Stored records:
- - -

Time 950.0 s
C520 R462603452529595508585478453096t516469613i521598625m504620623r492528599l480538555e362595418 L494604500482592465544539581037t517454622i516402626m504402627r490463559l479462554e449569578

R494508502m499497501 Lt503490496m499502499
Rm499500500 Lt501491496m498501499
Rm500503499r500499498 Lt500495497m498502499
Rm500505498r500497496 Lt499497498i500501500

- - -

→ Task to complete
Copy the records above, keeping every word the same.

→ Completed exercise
Time 950.0 s
C520 R462603452529595508585478453096t516469613i521598625m504620623r492528599l480538555e362595418 L494604500482592465544539581037t517454622i516402626m504402627r490463559l479462554e449569578

R494508502m499497501 Lt503490496m499502499
Rm499500500 Lt501491496m498501499
Rm500503499r500499498 Lt500495497m498502499
Rm500505498r500497496 Lt499497498i500501500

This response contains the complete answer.